Thrombocytopenia | Odds ratio | Standard error | P-value | 95% CI |
---|---|---|---|---|
Age category | 1.058 | 0.025 | 0.017 | 1.010–1.108 |
WHO clinical stage | 1.049 | 0.026 | 0.001 | 1.084–1.377 |
CD4 counts | 0.690 | 0.248 | 0.000 | 0.643–0.740 |
Antiretroviral therapy | 0.658 | 0.081 | 0.001 | 0.518–0.837 |
Anemia | 1.484 | 0.099 | 0.000 | 1.303–1.691 |
Leucopenia | 2.797 | 0.545 | 0.000 | 1.909–4.099 |
Abbreviations: CD4, cluster of differentiation 4; CI, confidence interval; WHO, World Health Organization.

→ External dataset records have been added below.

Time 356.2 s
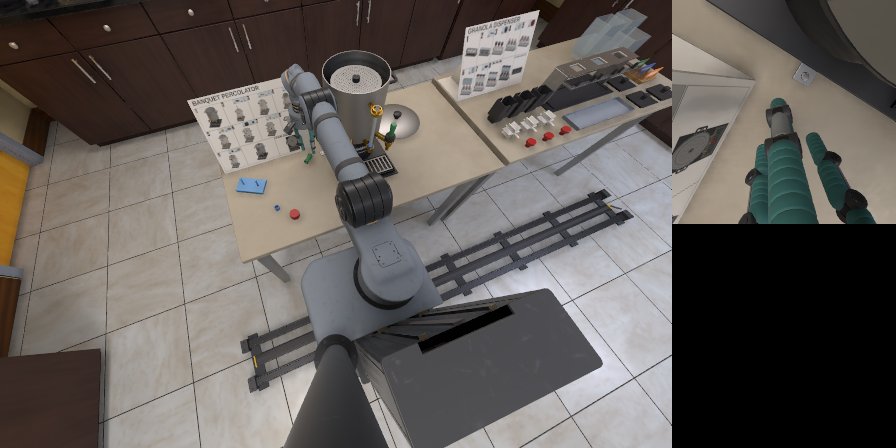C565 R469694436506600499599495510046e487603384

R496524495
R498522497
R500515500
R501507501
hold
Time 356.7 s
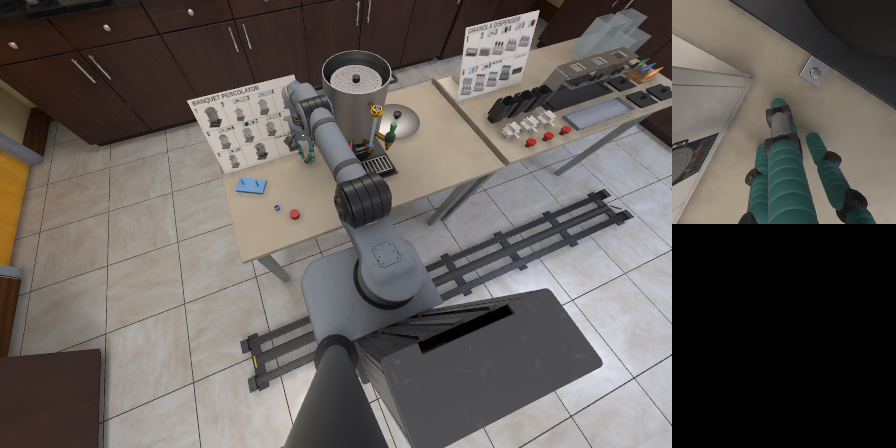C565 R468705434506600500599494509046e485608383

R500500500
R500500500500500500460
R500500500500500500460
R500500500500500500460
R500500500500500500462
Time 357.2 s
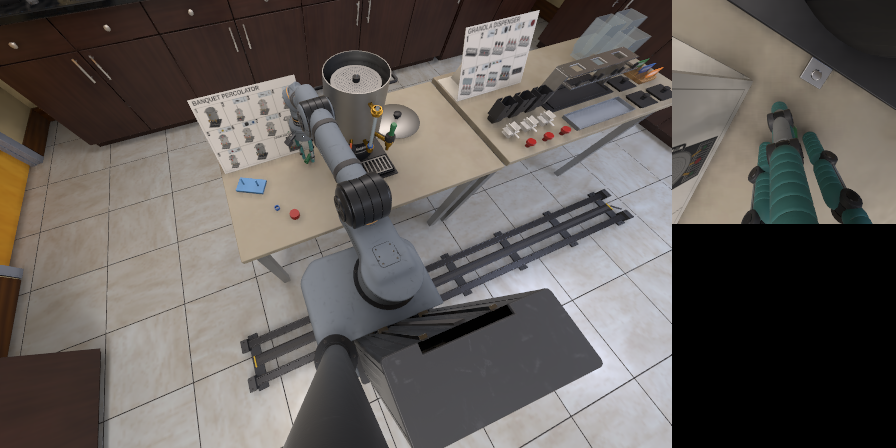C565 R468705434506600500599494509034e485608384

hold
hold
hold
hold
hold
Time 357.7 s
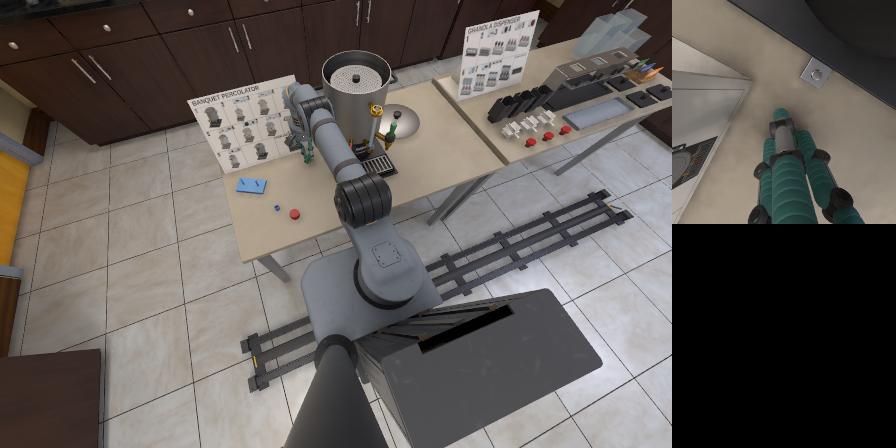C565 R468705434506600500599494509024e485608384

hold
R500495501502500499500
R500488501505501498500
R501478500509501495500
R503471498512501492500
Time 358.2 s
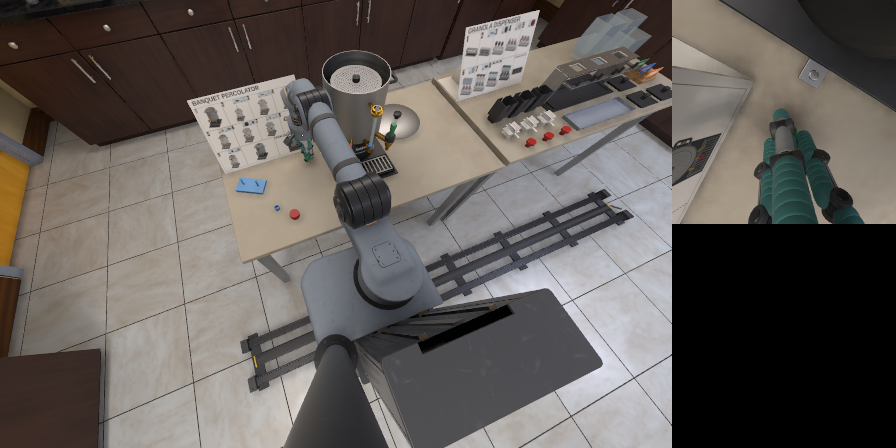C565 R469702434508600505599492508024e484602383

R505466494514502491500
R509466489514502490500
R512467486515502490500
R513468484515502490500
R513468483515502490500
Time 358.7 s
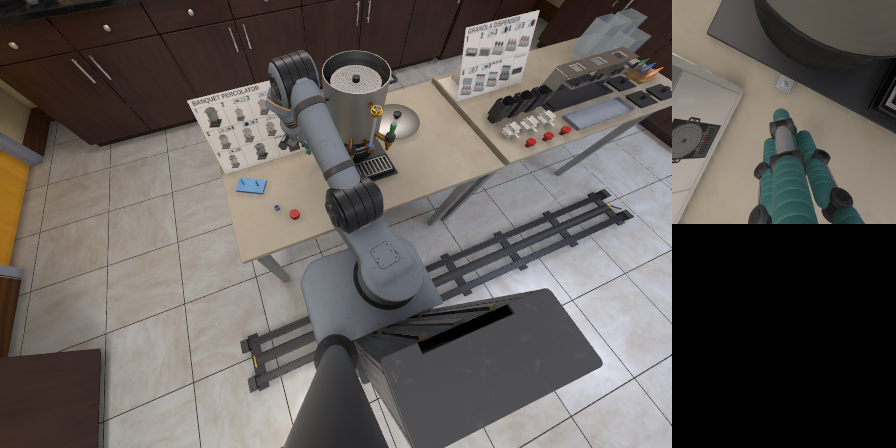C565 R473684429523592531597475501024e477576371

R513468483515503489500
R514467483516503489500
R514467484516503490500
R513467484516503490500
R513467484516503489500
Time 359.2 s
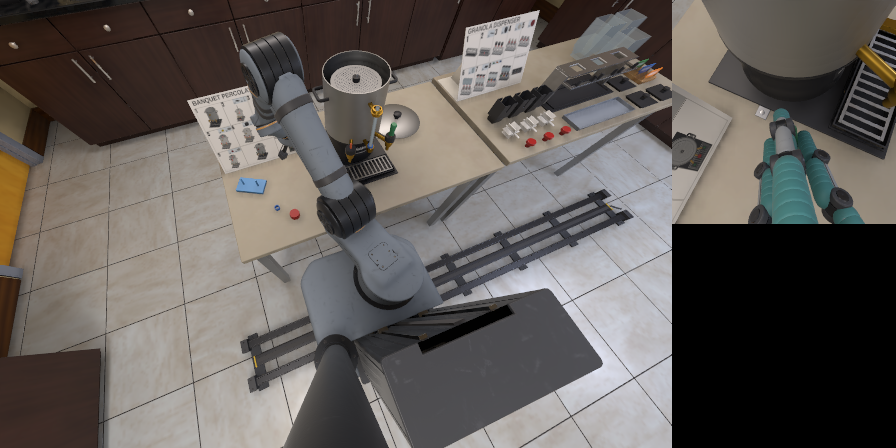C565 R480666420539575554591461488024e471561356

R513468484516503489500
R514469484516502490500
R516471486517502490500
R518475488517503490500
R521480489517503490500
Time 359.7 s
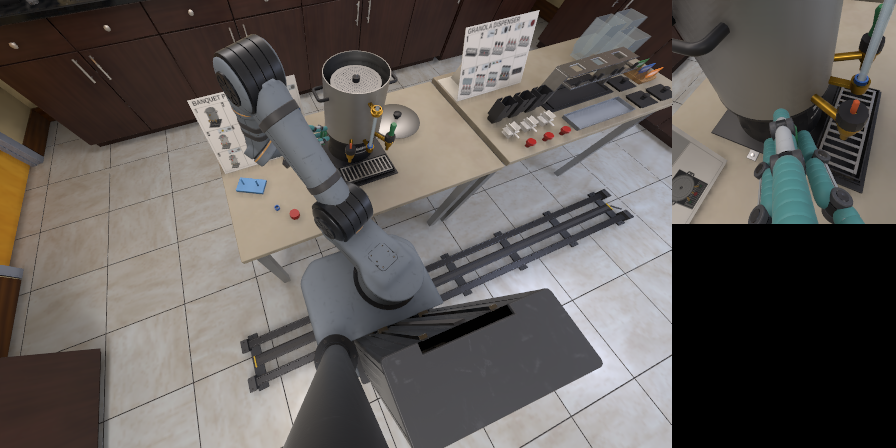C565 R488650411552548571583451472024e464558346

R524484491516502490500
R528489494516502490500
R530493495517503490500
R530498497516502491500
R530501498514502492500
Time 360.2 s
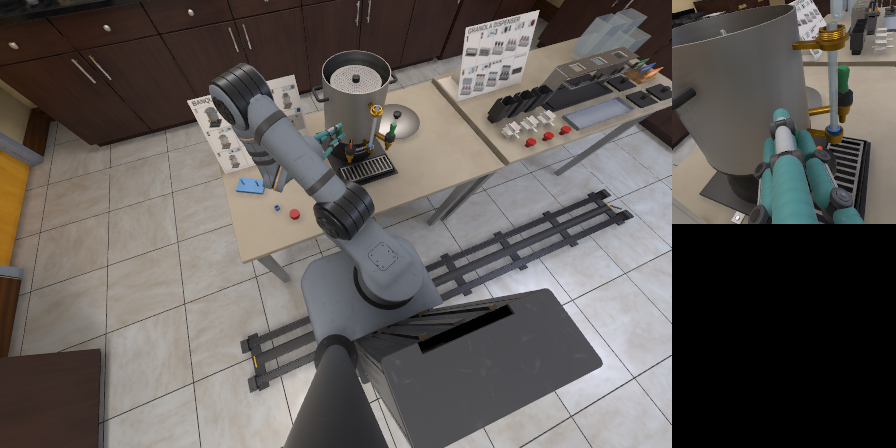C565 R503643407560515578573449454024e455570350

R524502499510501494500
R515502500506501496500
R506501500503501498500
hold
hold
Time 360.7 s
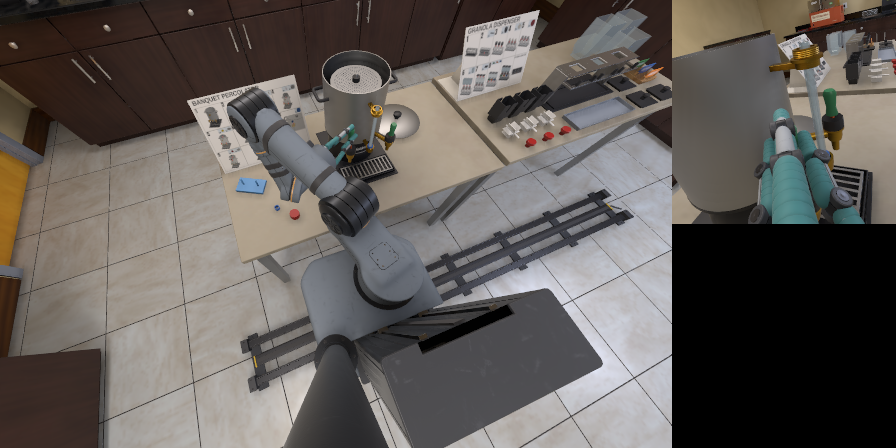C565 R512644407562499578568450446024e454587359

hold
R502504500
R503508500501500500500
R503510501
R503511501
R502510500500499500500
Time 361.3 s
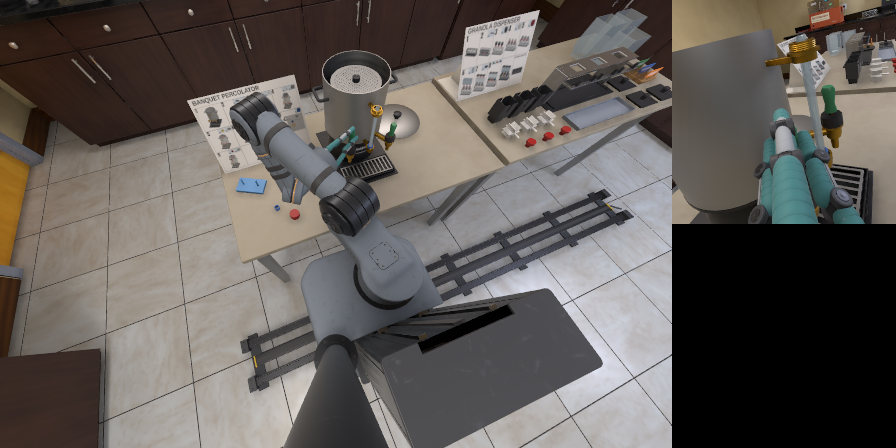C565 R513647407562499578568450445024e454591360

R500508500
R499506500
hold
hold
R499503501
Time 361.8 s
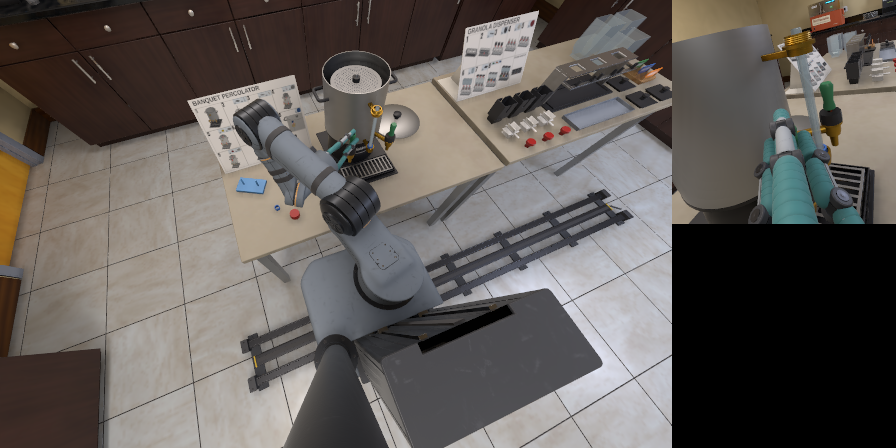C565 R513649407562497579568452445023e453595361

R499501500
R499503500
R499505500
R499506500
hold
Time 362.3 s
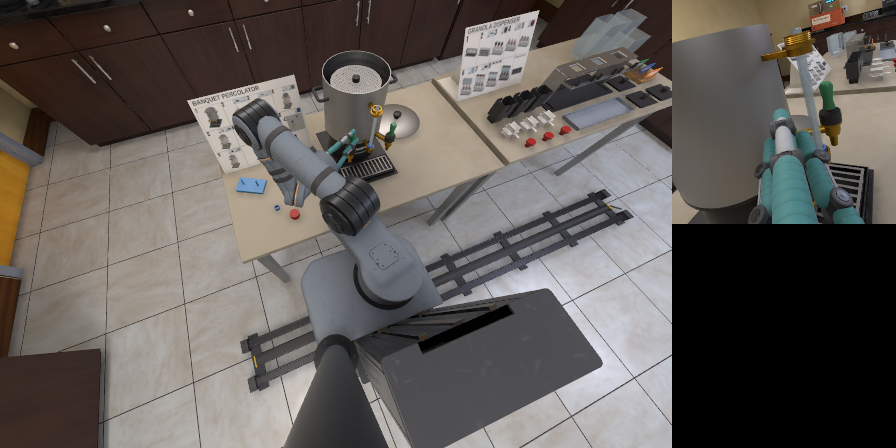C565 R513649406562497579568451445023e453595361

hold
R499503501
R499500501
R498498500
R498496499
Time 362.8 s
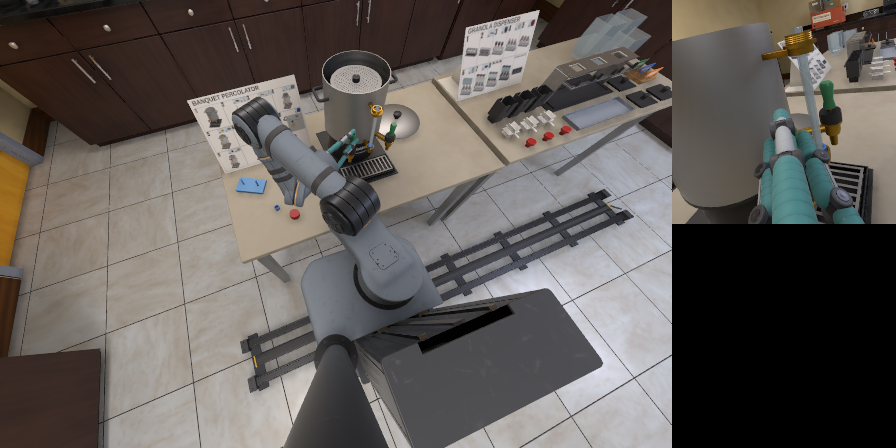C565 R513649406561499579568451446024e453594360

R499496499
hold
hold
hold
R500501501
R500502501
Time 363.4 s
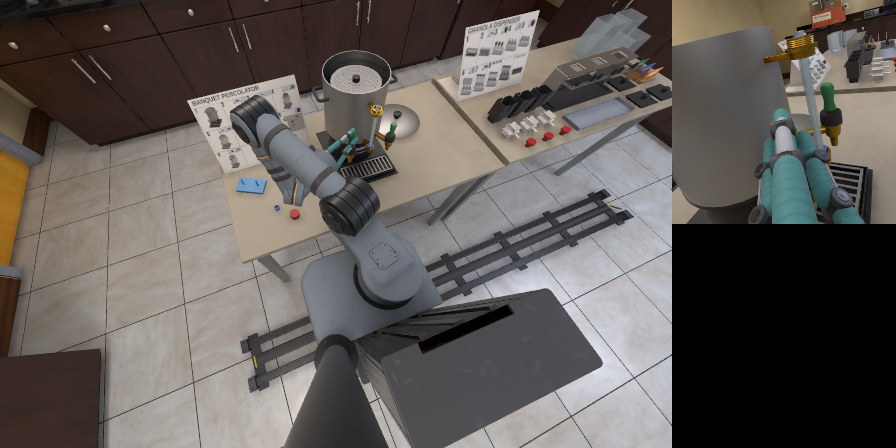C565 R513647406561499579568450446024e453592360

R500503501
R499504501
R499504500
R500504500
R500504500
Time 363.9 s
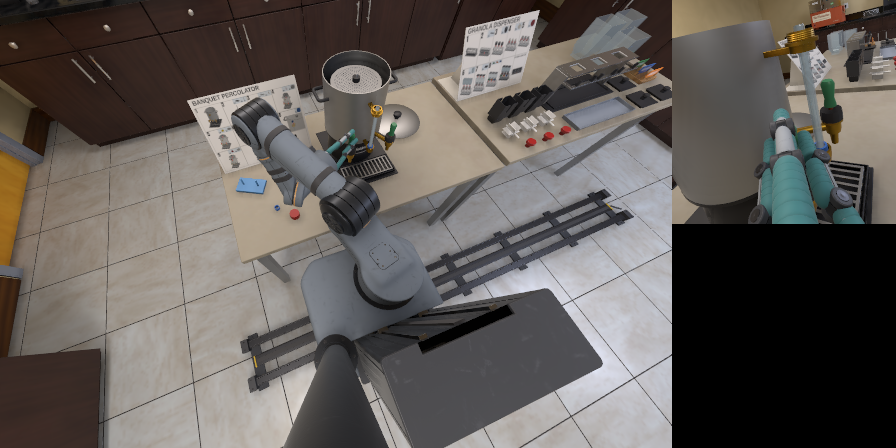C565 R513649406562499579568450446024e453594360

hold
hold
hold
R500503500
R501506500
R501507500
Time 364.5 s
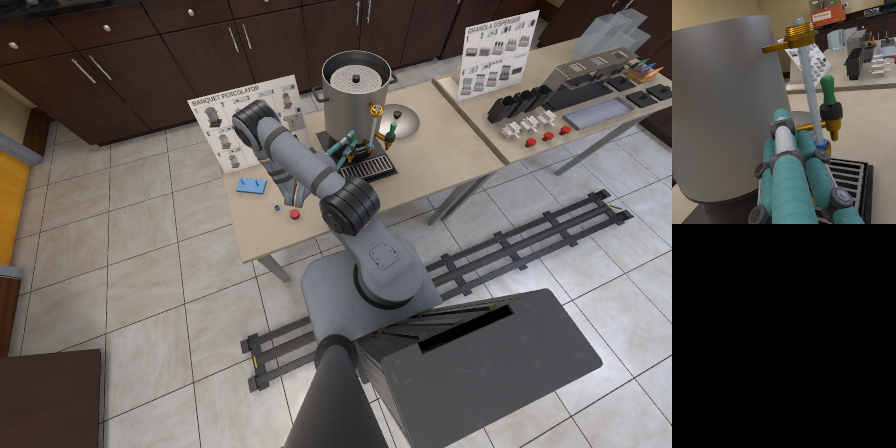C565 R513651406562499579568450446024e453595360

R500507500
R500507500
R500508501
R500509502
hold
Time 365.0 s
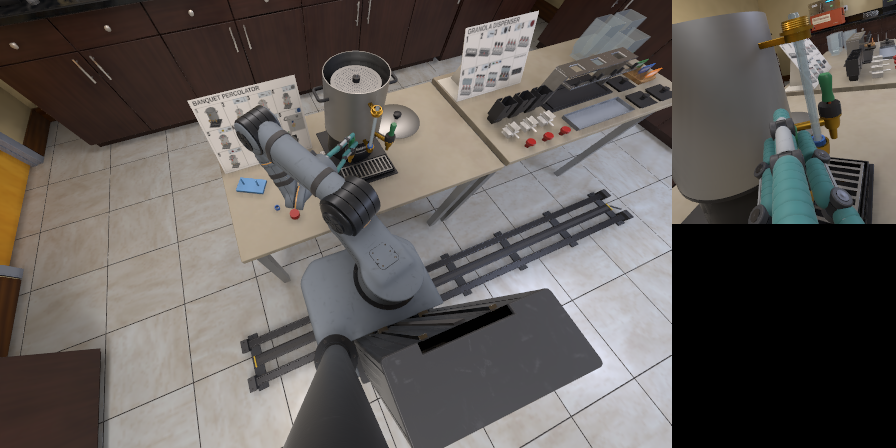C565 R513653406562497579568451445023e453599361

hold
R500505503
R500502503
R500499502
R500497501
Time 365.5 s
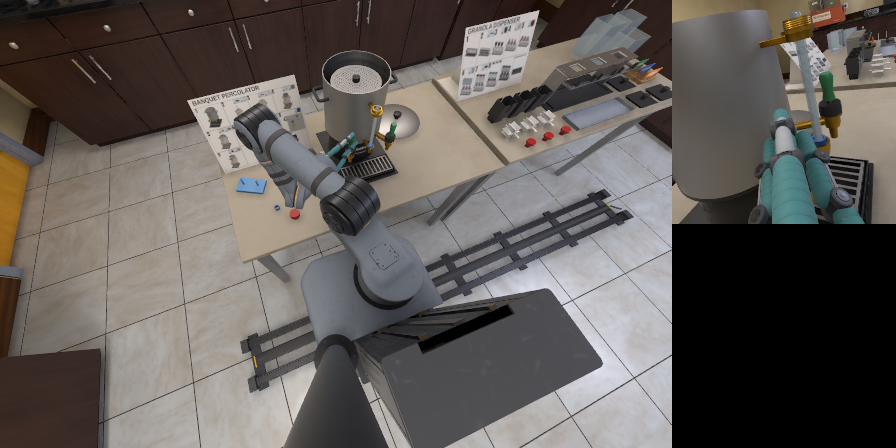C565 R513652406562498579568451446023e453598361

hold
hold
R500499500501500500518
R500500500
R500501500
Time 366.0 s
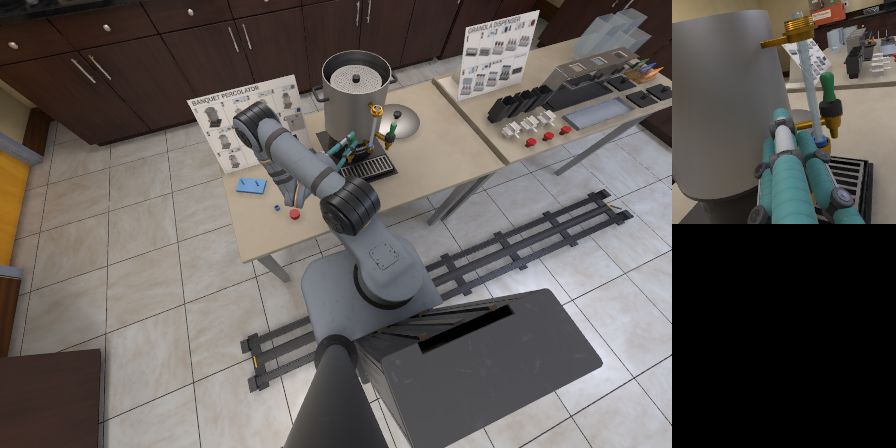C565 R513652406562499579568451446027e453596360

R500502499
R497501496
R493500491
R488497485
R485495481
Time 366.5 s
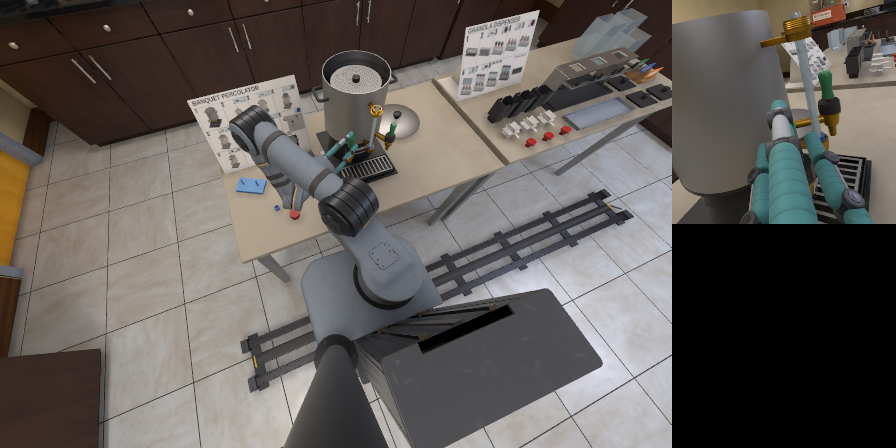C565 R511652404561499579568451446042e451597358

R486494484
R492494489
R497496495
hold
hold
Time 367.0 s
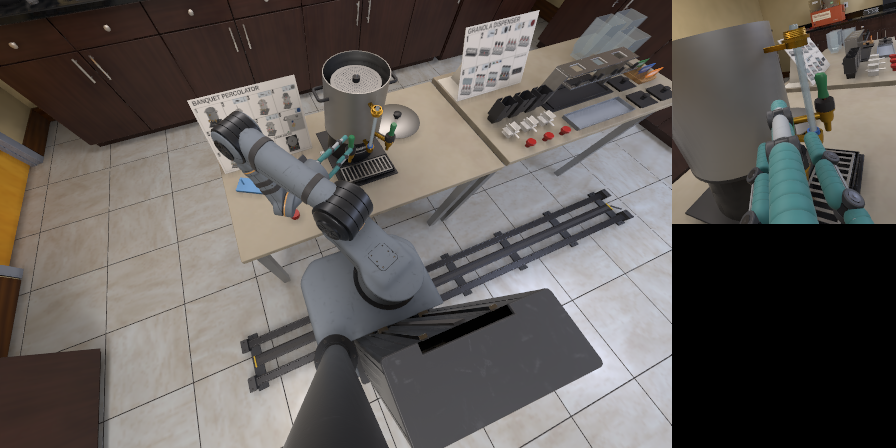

Of the 40 thrombocytopenic samples tested for anti-platelet antibodies, two (5.0%) had glycoprotein IIb/IIIa and IIa/Ia.
Discussion
In this study, the overall prevalence of HIV-related thrombocytopenia was 17.4% (95% CI: 16.8%–18.0%); this is comparable to the 20% reported in Iran12 and 12.7% in Ethiopia.13 This is attributed to HIV-induced hemopoiesis dysfunction and platelet immunologic involvement, which aggravates their destruction.8 The prevalence of thrombocytopenia among HIV-infected, ART-naïve clients was 17.8% (95% CI: 17.1%–18.4%); this is similar to the 16.1% reported in Nigeria14 and 13.5% in Rwanda15 but higher than the 8.3% reported in Kampala, Uganda16 and the 5.9% reported in Ethiopia.17 The high prevalence of thrombocytopenia in this group is probably attributed to already established mechanisms of HIV-related thrombocytopenia.18,19 This study showed a positive effect of regimens containing the nucleoside analog reverse-transcriptase inhibitor, zidovudine (AZT), which is similar to other reports;17 thus exclusive use of prophylactic co-trimoxazole among the ART-naïve HIV clients may be an independent predictor of accelerated thrombocytopenia. Since we detected antiglycoproteins in one of the ART-naïve participants, it is likely that such antibodies cause thrombocytopenia.20
The prevalence of thrombocytopenia among HIV-infected clients who were on ART for up to 6 months was 13.0% (95% CI: 0.3%–21.9%); this is much higher than the 4.1% reported in Ethiopia.21 This is probably due to diminished use of AZT regimens, in our study population, due to associated anemia.22 We analyzed for ART combinations as a predictor of thrombocytopenia, and from this, we elucidate reduced thrombocytopenia in participants on AZT regimens. The observed prevalence may as well be attributed to factors linked to induced cytopenias that vary according to the participant’s profile, the etiologic basis, and ART option.23 The occurrence of antiglycoprotein in one of the participants in this group shows antiplatelet antibody involvement in the etiology.8
Using univariate and multivariate analyses to relate the independent predictors of thrombocytopenia, diminished CD4 counts, other cytopenias, and enrollment on ART showed significant association with the occurrence of thrombocytopenia in our study participants (P<0.05), which is consistent with findings reported by other studies in the region.16,21 This may be due to defective hemopoiesis and the effect of ART, as previously reported.21,24 The study found a significant association of thrombocytopenia with other cytopenias in all HIV stages (refer to Table 3). This may be due to defective bone marrow, accelerated platelet destruction, and to AZT- or stavudine-containing regimens.25
Table 3.
Cytopenia (n, %) | WHO HIV/AIDS clinical stage
|
P-value | |||
---|---|---|---|---|---|
1 | 2 | 3 | 4 | ||
Thrombocytopenia (n=2,167) | 584 (13.9) | 731 (17.2) | 438 (20.2) | 414 (22.4) | 0.000 |
Anemia (n=1,713) | 230 (5.5) | 430 (10.3) | 567 (26.2) | 486 (26.3) | 0.000 |
Leucopenia (n=121) | 15 (0.36) | 27 (0.64) | 44 (2.0) | 35 (1.9) | 0.000 |
Pancytopenia (n=108) | 31 (29.0) | 23 (21.5) | 16 (15.0) | 38 (35.5) | 0.000 |
Abbreviations: AIDS, acquired immune deficiency syndrome; HIV, human immunodeficiency virus; WHO, World Health Organization.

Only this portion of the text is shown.